This document describes CS-HADDOCK, a re-scoring method that uses chemical shift data quantitatively to score HADDOCK models.

CS-HADDOCK version1.0 with documentation and examples can be downloaded here.

Any support request can be directed to Dr. Dirk Stratmann dirk.stratmann...at...upmc.fr


What is CS-HADDOCK?

Nuclear Magnetic Resonance (NMR) chemical shifts (CS) are only used qualitatively in the protein-protein docking program HADDOCK via ambiguous distance restraints derived from chemical shift perturbation (CSP) data. CS-HADDOCK is a re-scoring method that uses chemical shift data quantitatively. If sufficient chemical shift data from the protein-protein complex is available, the best cluster of models ranks very often at the first position with this re-scoring method.

 

 

Figure 1: Flowchart of the CS-HADDOCK protocol

 

The CS-HADDOCK docking protocol is shown in Figure 1. First HADDOCK has to be run using the default parameters, except of a doubling of the generated structures (2000 it0, 400 it1, 400 water). It is strongly recommended to restrict the search space near to the binding site, using preferably experimental data (for example chemical shift perturbation (CSP) data) for this task. Once the active and passive residues defined from the experimental data, HADDOCK automatically generates Ambiguous Interaction Restraints (AIR) to restrict the search space. Once the HADDOCK run is finished, the final water refined structures (in the structures/it1/water subdirectory) will be re-scored with the CShaddock.py script. This python script takes the experimental chemical shifts (Exp. CS.) of the protein-protein complex and compares them to the calculated chemical shifts of each water refined structure. It uses ShiftX for the prediction of the chemical shifts.


Installation and testing

CS-HADDOCK is a command line executable without any graphical interface. It works only in Linux or Mac OS X. Its installation is straightforward:

Unpack the tar.gz archive:

     tar xvzf CShaddock_1.0.tgz

A directory "CShaddock_1.0" will be created, containing the two python scripts "CShaddock.py" and “CShaddockPlot.py” and six sub-directories:

  • data/            → the input data of the given examples
  • doc/             → the documentation of CS-HADDOCK including the present PDF
  • par/              → the parameter files of the given examples
  • run/              → the water-refined models of the complex obtained from a HADDOCK run
  • out/              → the output files of the given examples
  • shiftxSource/      → source code of ShiftX for Mac OS X users.
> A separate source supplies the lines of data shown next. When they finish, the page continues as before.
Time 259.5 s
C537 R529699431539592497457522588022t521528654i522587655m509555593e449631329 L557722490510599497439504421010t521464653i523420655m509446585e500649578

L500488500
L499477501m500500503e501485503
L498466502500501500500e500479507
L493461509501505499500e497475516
The CShaddock.py python script requires the “numpy” library (http://numpy.scipy.org/) to be installed for python.

The CShaddockPlot.py python script requires the “matplotlib” (import pylab) library (http://matplotlib.sourceforge.net/) to be installed for python.

Beside the two python scripts the “CShaddock_1.0” directory contains also the “shiftx” executable (http://shiftx.wishartlab.com/ ) for Linux. The “shiftx” executable must be in the same directory as CShaddock.py. If you are using Mac OS X, you will have to compile ShiftX from source. The ShiftX source can be found under: http://wishartlab.com/download/shiftx/ . With permission of the authors, a copy of the ShiftX source as obtained on the 3th November 2011 is also included in the CS-HADDOCK distribution in the “shiftxSource” subdirectory.
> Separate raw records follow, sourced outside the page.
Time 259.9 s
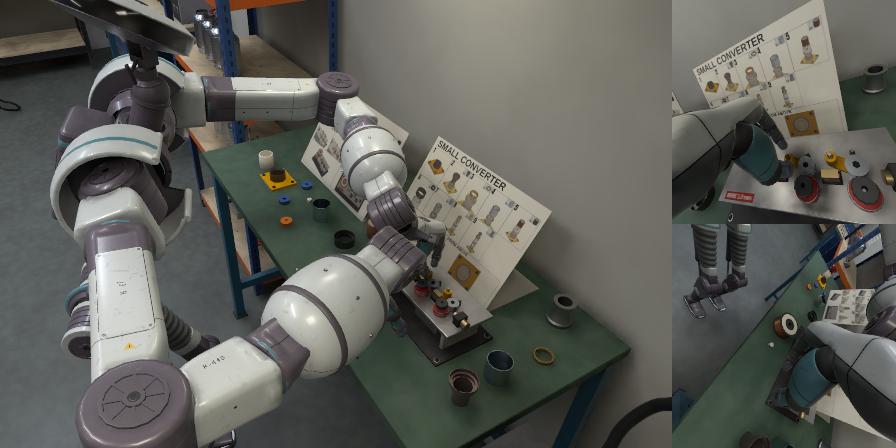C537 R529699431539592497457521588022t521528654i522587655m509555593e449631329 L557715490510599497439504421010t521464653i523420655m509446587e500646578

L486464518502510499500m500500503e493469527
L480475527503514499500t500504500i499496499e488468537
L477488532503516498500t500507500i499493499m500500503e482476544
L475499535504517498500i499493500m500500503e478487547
CS-HADDOCK can be executed simply from inside the directory "CShaddock_1.0" by typing:

     python CShaddock.py parameter-file

Optionally, the scoring results can be visualized with “CShaddockPlot.py” by typing:

     python CShaddockPlot.py parameter-file

after the execution of “CShaddock.py”. It will plot the results and save the results as PDF files.

Four examples are given with the current distribution of CS-HADDOCK. The correct installation of CS-HADDOCK can be tested by executing one or all four examples. From a terminal window go into (via cd) the installed directory "CShaddock_1.0" and execute one of the four commands:

     python CShaddock.py par/E9-IM9/E9-IM9.par

     python CShaddock.py par/EIN-HPR/EIN-HPR.par

     python CShaddock.py par/ILK-PINCH/ILK-PINCH.par

     python CShaddock.py par/ZTaq/ZTaq.par

After a short runtime of some minutes CS-HADDOCK should have written all output files into the output directory "out/xxx" (xxx = name of example).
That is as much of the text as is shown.